Декабрист Артамонов больше всего в жизни любил свободу. Он взял из ларца тяжёлые слитки, лежавшие на самом дне ларца. Пытался купить на них охрану и бежать с каторги. Но побоялся тупой недалёкий охранник измены и донёс на Артамонова. Отобрали у него золото и посадили в острог, где скоро повесился он, укрепив ремень к балке, не выдержав тоски каждодневной.
Князь Волконский сильнее другого на свете любил ученье.
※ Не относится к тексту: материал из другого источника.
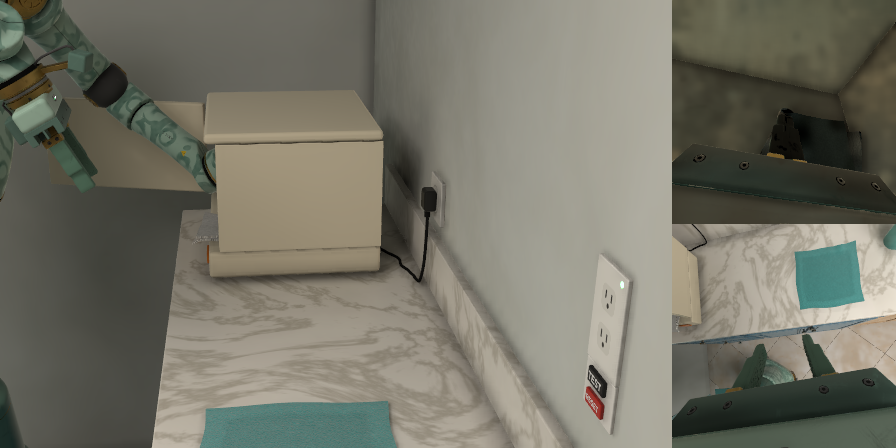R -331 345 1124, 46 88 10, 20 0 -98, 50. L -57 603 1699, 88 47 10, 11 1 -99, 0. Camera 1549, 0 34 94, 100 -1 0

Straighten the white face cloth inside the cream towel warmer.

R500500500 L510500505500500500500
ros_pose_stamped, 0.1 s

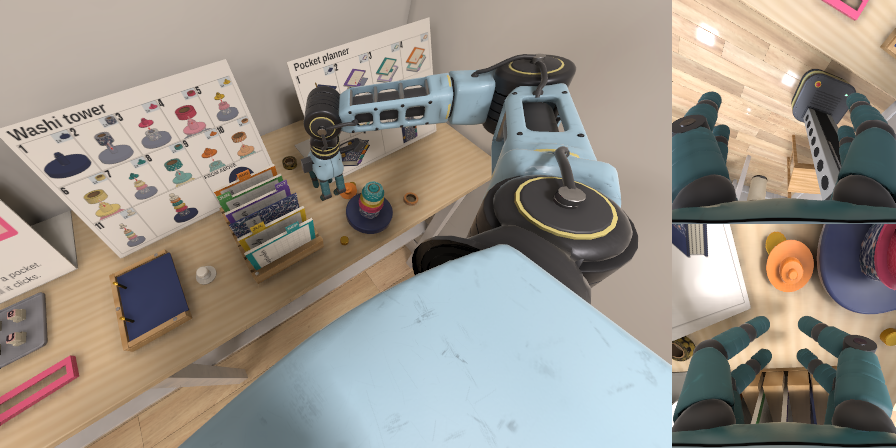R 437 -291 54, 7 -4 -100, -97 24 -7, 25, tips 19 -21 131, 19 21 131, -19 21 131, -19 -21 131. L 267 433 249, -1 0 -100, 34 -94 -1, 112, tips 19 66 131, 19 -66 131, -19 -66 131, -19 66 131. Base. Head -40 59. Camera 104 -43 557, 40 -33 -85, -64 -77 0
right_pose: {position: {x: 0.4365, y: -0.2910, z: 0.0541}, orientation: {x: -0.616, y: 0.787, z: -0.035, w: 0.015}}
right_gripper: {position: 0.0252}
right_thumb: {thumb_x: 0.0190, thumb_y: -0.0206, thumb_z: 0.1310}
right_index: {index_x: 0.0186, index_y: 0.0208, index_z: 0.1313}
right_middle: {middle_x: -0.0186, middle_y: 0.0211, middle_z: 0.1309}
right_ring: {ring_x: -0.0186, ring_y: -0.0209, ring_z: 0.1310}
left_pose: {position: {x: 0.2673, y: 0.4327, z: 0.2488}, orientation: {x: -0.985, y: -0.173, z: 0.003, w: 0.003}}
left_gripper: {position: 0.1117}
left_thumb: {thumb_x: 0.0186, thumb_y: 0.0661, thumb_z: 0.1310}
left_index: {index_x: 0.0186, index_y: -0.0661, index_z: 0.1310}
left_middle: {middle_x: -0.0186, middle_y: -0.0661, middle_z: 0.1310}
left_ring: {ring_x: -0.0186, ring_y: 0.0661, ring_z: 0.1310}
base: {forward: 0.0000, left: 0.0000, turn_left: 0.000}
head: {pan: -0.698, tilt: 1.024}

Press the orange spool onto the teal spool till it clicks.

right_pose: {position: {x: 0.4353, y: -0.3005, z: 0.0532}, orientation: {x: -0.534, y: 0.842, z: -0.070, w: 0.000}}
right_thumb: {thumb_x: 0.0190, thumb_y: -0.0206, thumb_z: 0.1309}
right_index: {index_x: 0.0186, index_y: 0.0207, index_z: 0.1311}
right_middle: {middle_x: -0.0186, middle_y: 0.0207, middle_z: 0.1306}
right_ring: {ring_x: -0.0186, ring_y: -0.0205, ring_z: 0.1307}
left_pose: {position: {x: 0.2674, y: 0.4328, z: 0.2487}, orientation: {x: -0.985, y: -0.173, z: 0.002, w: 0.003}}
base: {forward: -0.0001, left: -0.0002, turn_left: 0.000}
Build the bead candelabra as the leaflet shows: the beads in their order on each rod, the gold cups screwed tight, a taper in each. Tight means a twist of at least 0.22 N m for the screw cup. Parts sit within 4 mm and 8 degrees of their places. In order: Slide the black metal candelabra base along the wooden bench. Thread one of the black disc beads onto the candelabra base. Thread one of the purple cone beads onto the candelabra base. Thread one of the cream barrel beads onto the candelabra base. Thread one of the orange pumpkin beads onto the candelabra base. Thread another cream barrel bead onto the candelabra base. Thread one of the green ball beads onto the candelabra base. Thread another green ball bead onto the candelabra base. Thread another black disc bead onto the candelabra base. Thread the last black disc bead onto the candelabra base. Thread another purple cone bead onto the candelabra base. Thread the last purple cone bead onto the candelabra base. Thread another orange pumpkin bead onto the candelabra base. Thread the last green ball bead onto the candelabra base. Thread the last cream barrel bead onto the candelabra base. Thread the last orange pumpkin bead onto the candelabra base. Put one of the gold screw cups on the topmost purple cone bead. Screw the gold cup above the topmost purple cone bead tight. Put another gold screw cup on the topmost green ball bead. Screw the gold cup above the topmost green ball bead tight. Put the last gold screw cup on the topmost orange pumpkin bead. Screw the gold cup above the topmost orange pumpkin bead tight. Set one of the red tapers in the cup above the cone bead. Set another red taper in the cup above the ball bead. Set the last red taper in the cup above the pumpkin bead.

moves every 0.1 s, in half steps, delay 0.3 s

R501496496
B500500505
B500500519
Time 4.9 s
Он взял из ларца толстую весомую книгу с сафьяновыми застёжками, пергаментными листами финифтью, бирюзовыми и эмалевыми бляхами с китайской тонкой миниатюрой на обложке. Исписана была книга сия непонятными китайскими иероглифами и сохраняла верно, тайны мира. Изучил Волконский китайский язык, пытался изобразить иероглифы, но, сумев понять для ума секреты старинного Дао, не применял в жизни прочитанного. Влачил дни, заполнял тетради ненужными подробнейшими наблюдениями за сибирскими муравьями и другими насекомыми, с преданной женой вернулся он в Петербург после амнистии 1855 года и скончался среди почитателей своей старости. Кроме книг, взял князь Волконский и вместивший столь много сокровищ червлёного золота ларец, украшенный яшмой и тибетскими самоцветами. В этом ларце в фамильном склепе на петербургском кладбище лежит теперь мертвое княжеское сердце.